Jay looked at the drive. “And if they trace it back to me?”
“There are protections. They’re not perfect. But they exist.”
He picked up the drive. It was very light. “What’s your name?”
She shook her head. “It’s better if you don’t know.”
He nodded. He stood up. He put the drive in his jacket pocket.
“You could still walk away,” she said. “You’ve been here three weeks. You don’t owe any of this anything.”
Jay thought about that. He thought about 289 modified files and the small adjustments spread across hundreds of rows, the kind of thing designed to be invisible, designed to quietly steal from people who would never know where their money had gone.
“No,” he said. “But someone does.”
PART V — After
He submitted everything that evening from his personal laptop, from a café three kilometres from his apartment, connected to their public Wi-Fi. The Financial Intelligence Unit’s portal was straightforward. He uploaded the drive contents, wrote two paragraphs of plain explanation, and pressed submit.
Then he ordered another coffee and sat there for a while, not looking at his phone.
The investigation was opened eleven days later. He knew because a man in a grey suit appeared on the fourteenth floor on a Tuesday morning and had a long, quiet conversation with Mr. Kang behind a closed glass door, and by noon Kang’s office was empty and Daniel had gone home early and the rest of the office sat in that particular stunned silence of people trying to process something they had not seen coming.
Jay processed his documents. He answered the emails in his queue. He filed everything correctly, the way he always did.
At 4 PM, he got a text from an unknown number. One line:
Good detail work.
He stared at it for a moment. Then he smiled, just slightly, and deleted it, and went back to work.
Two months later, Mr. Kang was formally charged. Daniel cooperated with investigators in exchange for a reduced charge and was dismissed without prosecution. The FIU report credited an anonymous internal submission. Jay’s name appeared nowhere.

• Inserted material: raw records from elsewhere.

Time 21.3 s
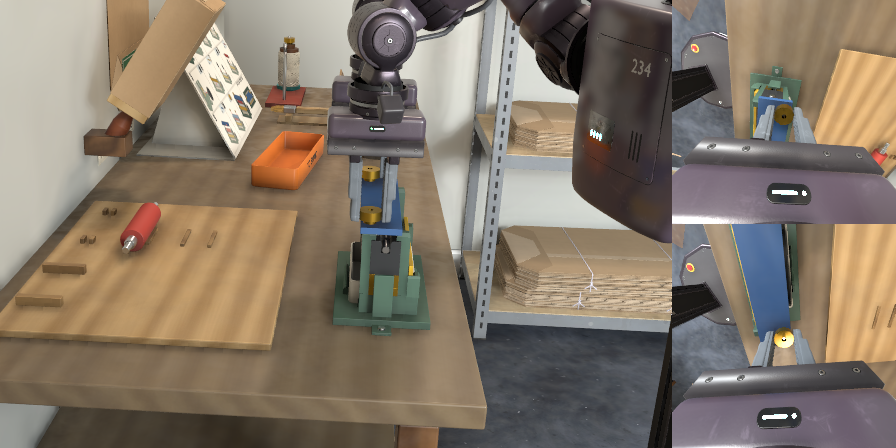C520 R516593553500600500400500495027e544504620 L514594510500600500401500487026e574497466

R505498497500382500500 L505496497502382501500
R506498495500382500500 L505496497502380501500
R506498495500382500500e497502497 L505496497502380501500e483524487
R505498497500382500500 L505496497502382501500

He got a small raise in the spring, for what his new manager described as exceptional attention to detail. He accepted it without saying much. He bought a better coffee machine for his apartment. He went to work every morning, took the elevator without incident, and filed everything in its right place — because accurate records matter, and the truth does live in the details, and he had decided by now that this was not naive at all.
It was, in fact, exactly the right thing to believe.